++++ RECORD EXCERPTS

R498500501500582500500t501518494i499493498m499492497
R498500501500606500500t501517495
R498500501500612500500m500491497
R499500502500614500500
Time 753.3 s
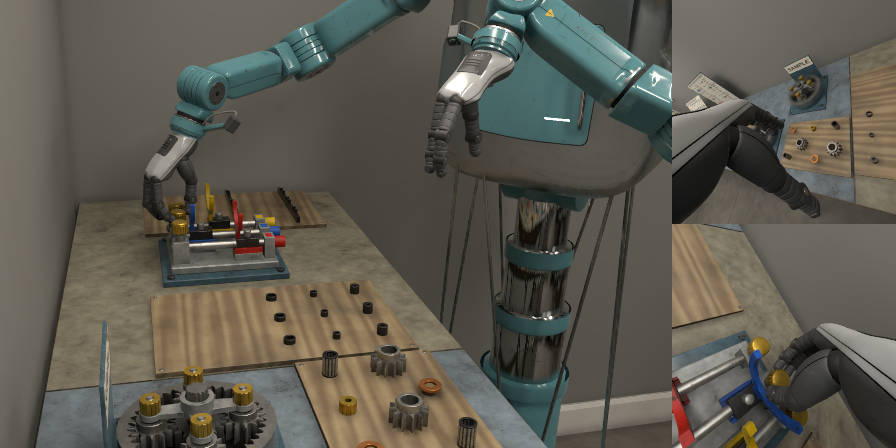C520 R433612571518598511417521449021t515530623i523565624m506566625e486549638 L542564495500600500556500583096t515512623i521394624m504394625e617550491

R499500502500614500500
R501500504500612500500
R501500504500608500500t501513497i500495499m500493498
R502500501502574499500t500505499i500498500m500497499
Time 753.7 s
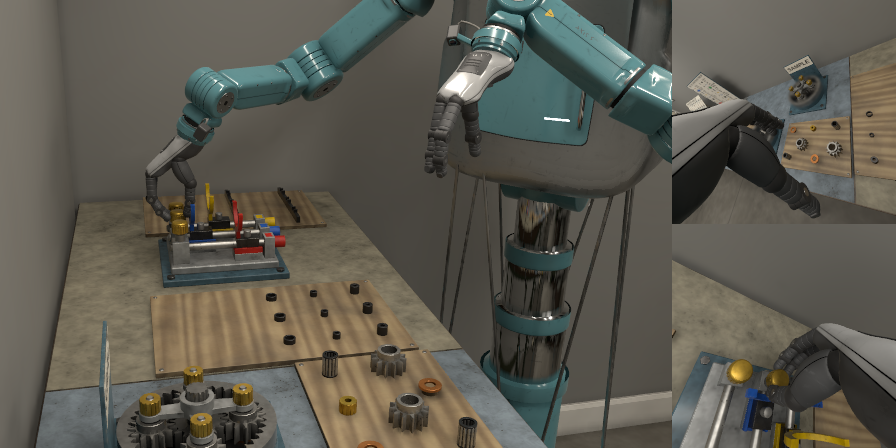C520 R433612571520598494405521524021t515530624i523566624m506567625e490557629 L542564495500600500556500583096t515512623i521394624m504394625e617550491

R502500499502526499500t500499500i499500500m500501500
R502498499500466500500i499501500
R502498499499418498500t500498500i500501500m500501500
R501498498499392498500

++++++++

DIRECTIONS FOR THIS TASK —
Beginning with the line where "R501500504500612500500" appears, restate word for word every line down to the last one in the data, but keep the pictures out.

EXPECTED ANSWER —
R501500504500612500500
R501500504500608500500t501513497i500495499m500493498
R502500501502574499500t500505499i500498500m500497499
Time 753.7 s
C520 R433612571520598494405521524021t515530624i523566624m506567625e490557629 L542564495500600500556500583096t515512623i521394624m504394625e617550491

R502500499502526499500t500499500i499500500m500501500
R502498499500466500500i499501500
R502498499499418498500t500498500i500501500m500501500
R501498498499392498500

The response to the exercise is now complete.